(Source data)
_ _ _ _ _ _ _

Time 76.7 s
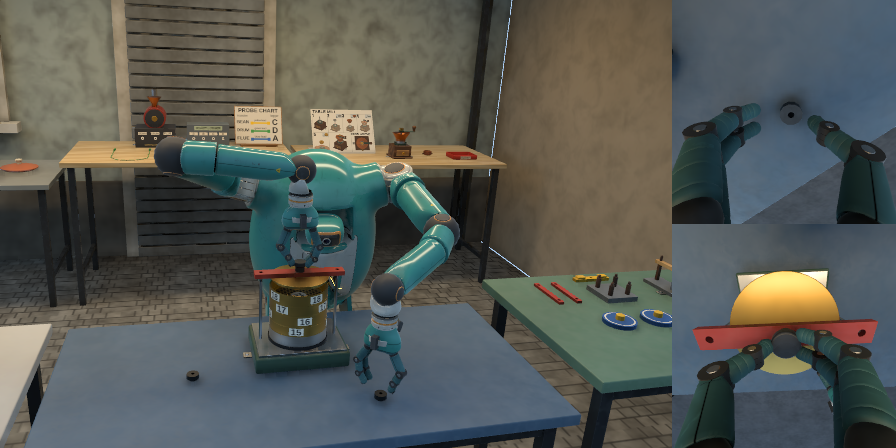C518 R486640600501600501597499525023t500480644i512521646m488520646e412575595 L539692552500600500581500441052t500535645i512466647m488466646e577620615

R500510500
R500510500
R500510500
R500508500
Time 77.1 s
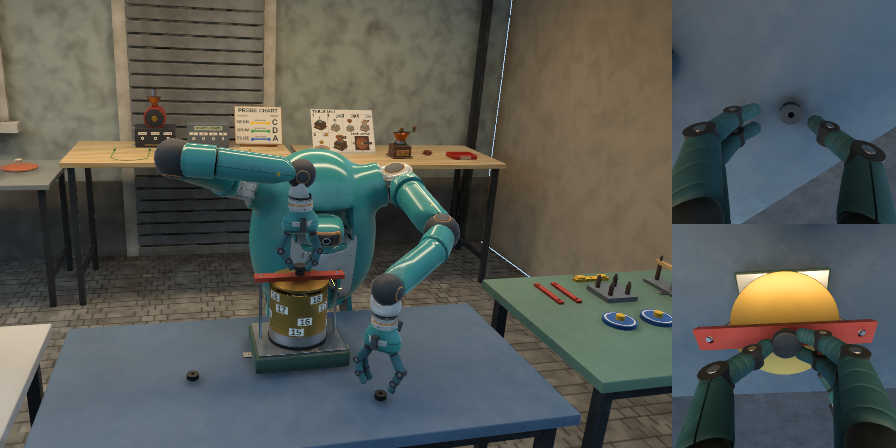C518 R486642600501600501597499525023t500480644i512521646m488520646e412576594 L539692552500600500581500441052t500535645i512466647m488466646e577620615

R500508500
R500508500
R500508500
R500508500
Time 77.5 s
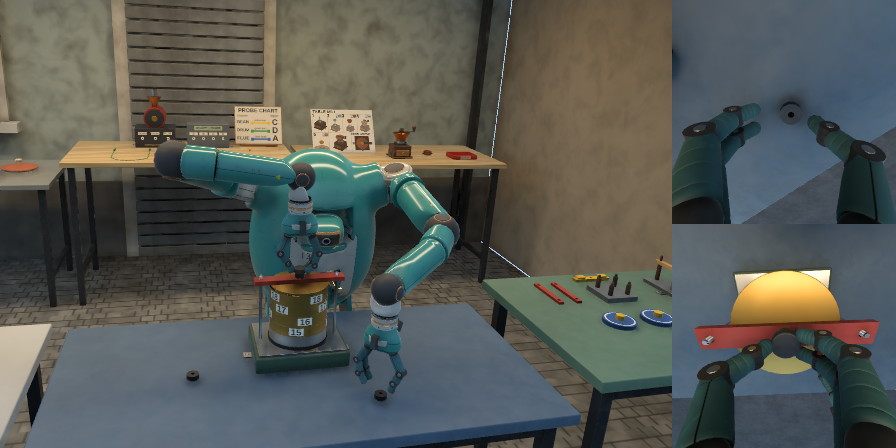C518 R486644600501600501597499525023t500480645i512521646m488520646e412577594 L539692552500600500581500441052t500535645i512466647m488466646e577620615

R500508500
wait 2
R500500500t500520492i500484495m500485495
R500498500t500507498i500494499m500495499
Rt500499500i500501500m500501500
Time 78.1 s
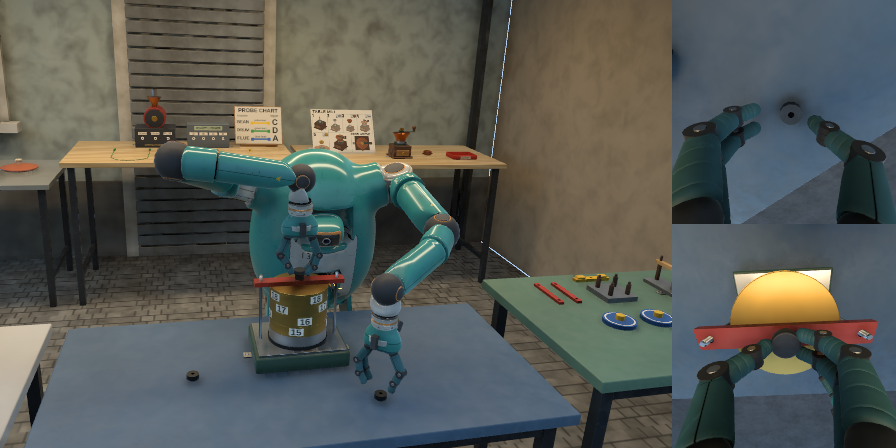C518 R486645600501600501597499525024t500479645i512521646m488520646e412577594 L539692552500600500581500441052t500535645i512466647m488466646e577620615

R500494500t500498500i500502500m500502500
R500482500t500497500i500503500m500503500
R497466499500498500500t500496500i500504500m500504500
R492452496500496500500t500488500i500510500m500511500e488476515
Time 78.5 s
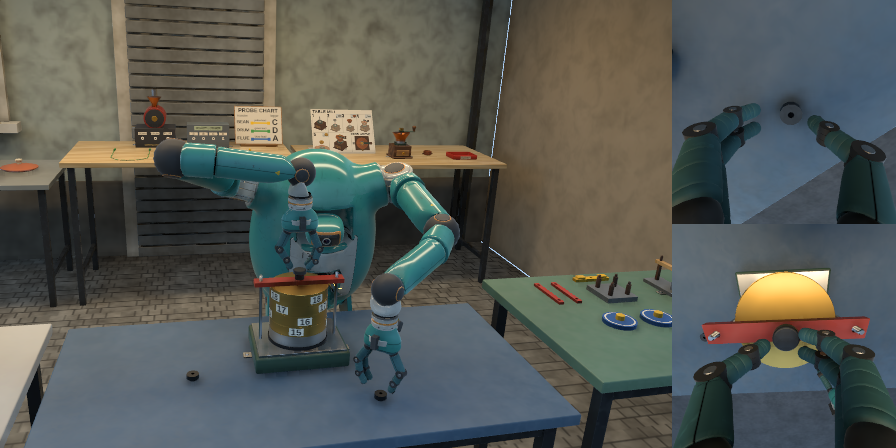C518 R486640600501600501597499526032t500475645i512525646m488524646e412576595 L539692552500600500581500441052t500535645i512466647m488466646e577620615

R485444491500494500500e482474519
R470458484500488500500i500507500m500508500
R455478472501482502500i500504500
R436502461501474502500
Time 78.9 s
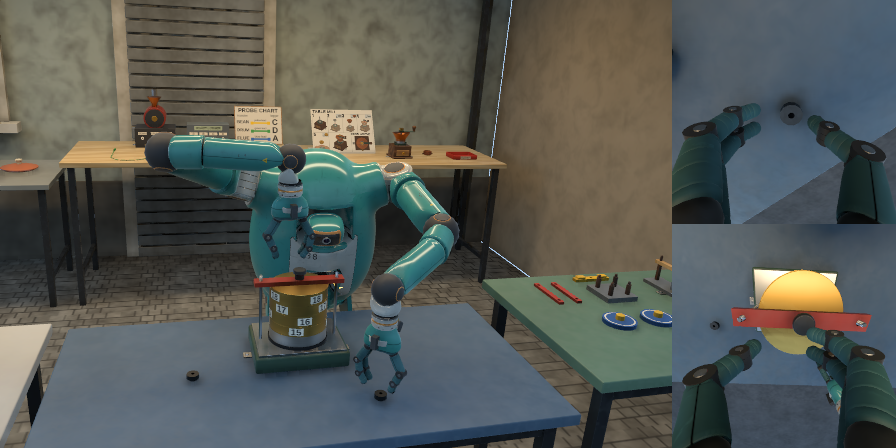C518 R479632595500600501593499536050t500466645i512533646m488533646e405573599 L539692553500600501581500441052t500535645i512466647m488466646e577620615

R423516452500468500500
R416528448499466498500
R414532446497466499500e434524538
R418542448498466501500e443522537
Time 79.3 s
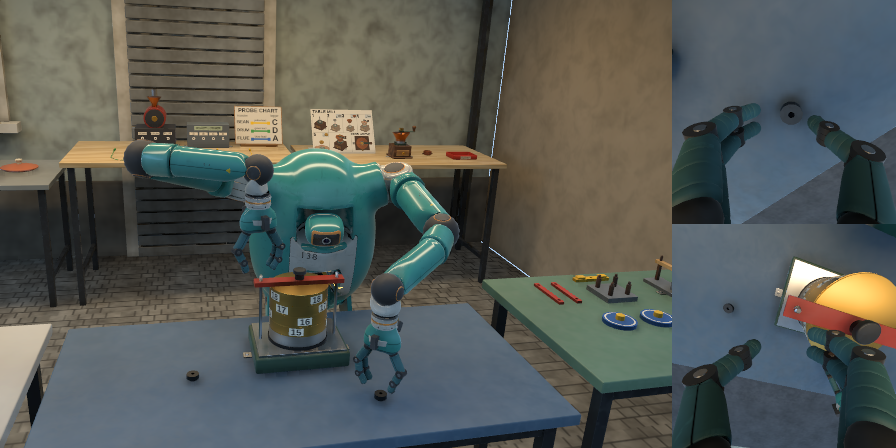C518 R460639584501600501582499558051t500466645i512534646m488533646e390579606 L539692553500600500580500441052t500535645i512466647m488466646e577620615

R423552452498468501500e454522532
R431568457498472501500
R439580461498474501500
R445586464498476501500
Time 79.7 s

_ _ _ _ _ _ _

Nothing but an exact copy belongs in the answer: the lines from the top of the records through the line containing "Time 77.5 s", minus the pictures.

Time 76.7 s
C518 R486640600501600501597499525023t500480644i512521646m488520646e412575595 L539692552500600500581500441052t500535645i512466647m488466646e577620615

R500510500
R500510500
R500510500
R500508500
Time 77.1 s
C518 R486642600501600501597499525023t500480644i512521646m488520646e412576594 L539692552500600500581500441052t500535645i512466647m488466646e577620615

R500508500
R500508500
R500508500
R500508500
Time 77.5 s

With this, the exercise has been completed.